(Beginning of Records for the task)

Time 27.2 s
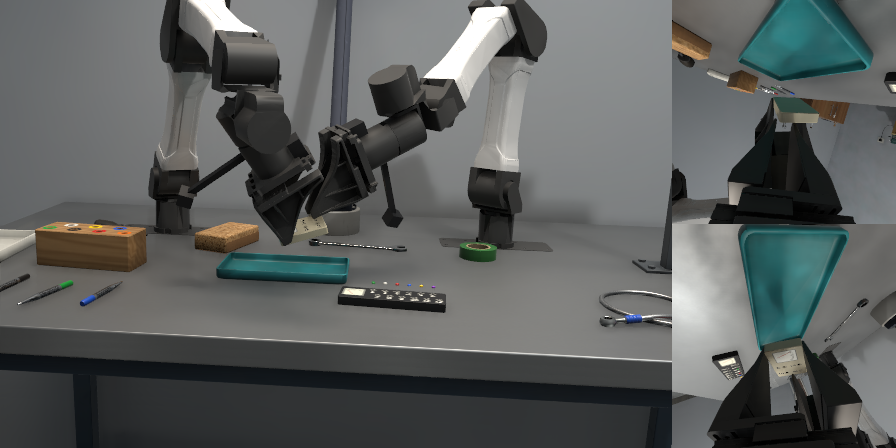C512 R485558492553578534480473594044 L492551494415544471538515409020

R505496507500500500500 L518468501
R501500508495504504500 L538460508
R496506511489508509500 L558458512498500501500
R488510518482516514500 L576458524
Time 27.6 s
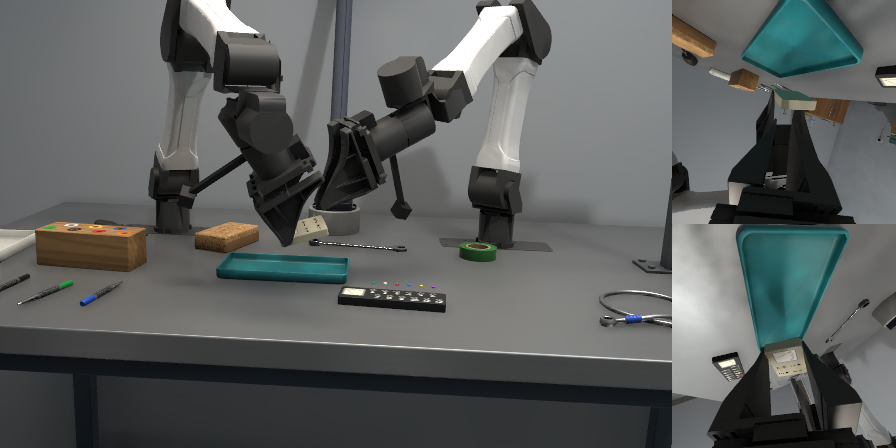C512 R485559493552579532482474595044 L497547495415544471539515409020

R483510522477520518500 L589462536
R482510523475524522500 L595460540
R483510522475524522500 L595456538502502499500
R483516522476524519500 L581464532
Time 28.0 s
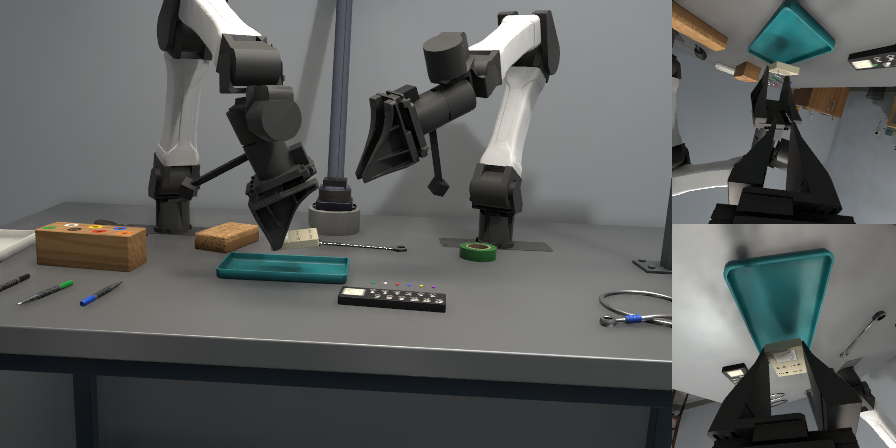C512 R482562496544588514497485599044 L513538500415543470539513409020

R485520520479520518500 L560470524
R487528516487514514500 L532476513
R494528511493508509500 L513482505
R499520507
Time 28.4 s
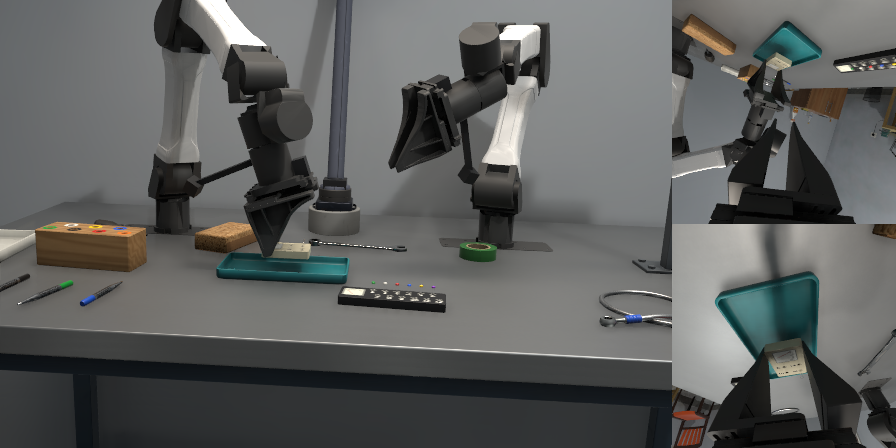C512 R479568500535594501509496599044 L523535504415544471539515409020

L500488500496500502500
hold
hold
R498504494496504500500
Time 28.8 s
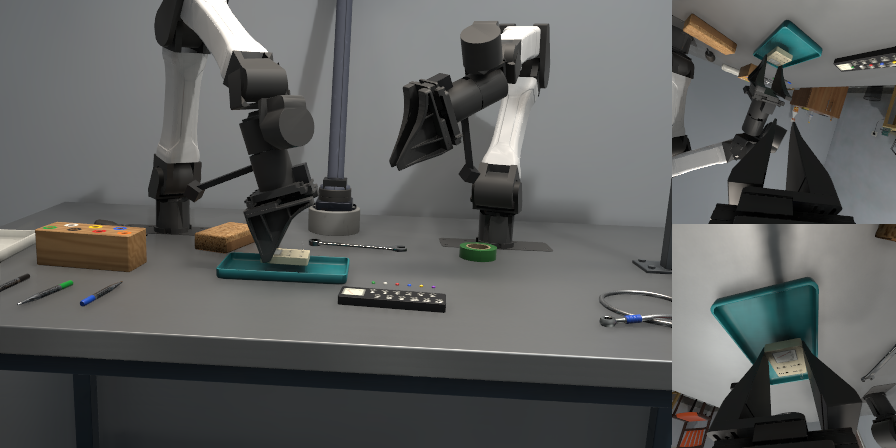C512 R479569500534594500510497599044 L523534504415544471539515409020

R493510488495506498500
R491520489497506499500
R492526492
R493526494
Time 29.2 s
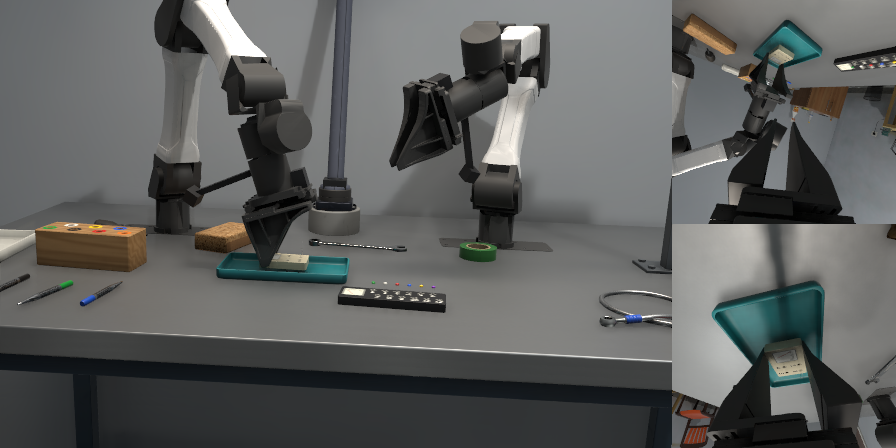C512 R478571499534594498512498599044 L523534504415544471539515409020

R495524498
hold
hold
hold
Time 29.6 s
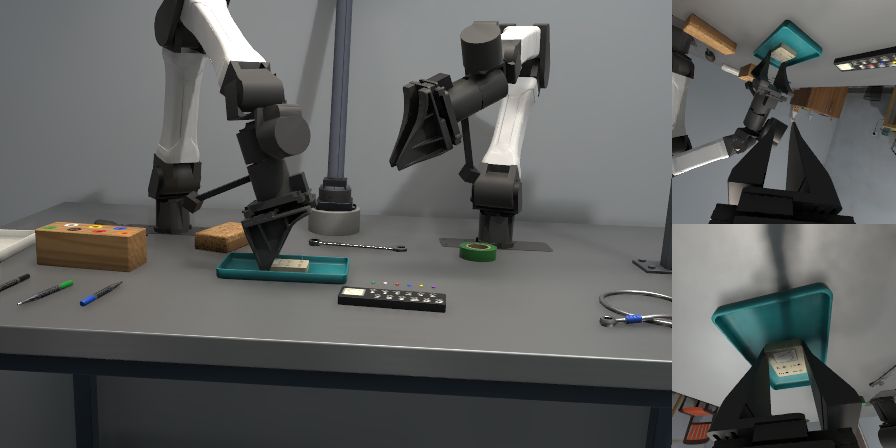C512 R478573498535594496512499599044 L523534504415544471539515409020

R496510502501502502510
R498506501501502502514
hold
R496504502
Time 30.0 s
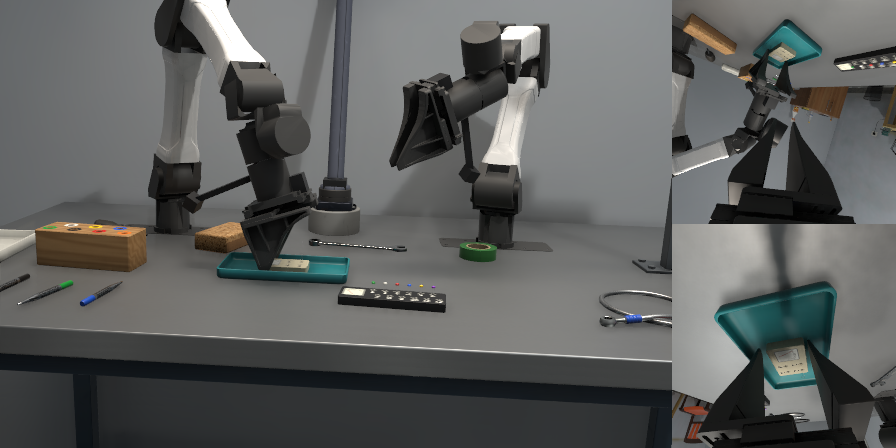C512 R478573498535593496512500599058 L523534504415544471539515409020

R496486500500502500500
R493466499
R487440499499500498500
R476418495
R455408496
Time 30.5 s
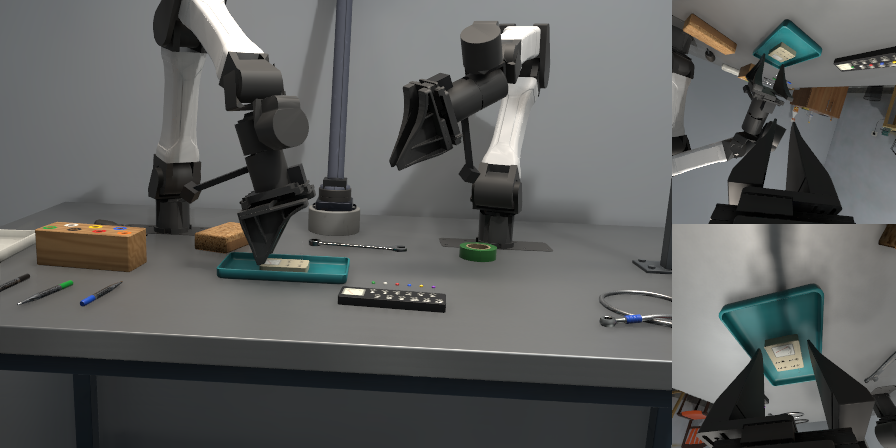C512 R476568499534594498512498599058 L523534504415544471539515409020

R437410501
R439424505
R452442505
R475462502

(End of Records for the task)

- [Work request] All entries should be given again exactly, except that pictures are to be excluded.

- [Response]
Time 27.2 s
C512 R485558492553578534480473594044 L492551494415544471538515409020

R505496507500500500500 L518468501
R501500508495504504500 L538460508
R496506511489508509500 L558458512498500501500
R488510518482516514500 L576458524
Time 27.6 s
C512 R485559493552579532482474595044 L497547495415544471539515409020

R483510522477520518500 L589462536
R482510523475524522500 L595460540
R483510522475524522500 L595456538502502499500
R483516522476524519500 L581464532
Time 28.0 s
C512 R482562496544588514497485599044 L513538500415543470539513409020

R485520520479520518500 L560470524
R487528516487514514500 L532476513
R494528511493508509500 L513482505
R499520507
Time 28.4 s
C512 R479568500535594501509496599044 L523535504415544471539515409020

L500488500496500502500
hold
hold
R498504494496504500500
Time 28.8 s
C512 R479569500534594500510497599044 L523534504415544471539515409020

R493510488495506498500
R491520489497506499500
R492526492
R493526494
Time 29.2 s
C512 R478571499534594498512498599044 L523534504415544471539515409020

R495524498
hold
hold
hold
Time 29.6 s
C512 R478573498535594496512499599044 L523534504415544471539515409020

R496510502501502502510
R498506501501502502514
hold
R496504502
Time 30.0 s
C512 R478573498535593496512500599058 L523534504415544471539515409020

R496486500500502500500
R493466499
R487440499499500498500
R476418495
R455408496
Time 30.5 s
C512 R476568499534594498512498599058 L523534504415544471539515409020

R437410501
R439424505
R452442505
R475462502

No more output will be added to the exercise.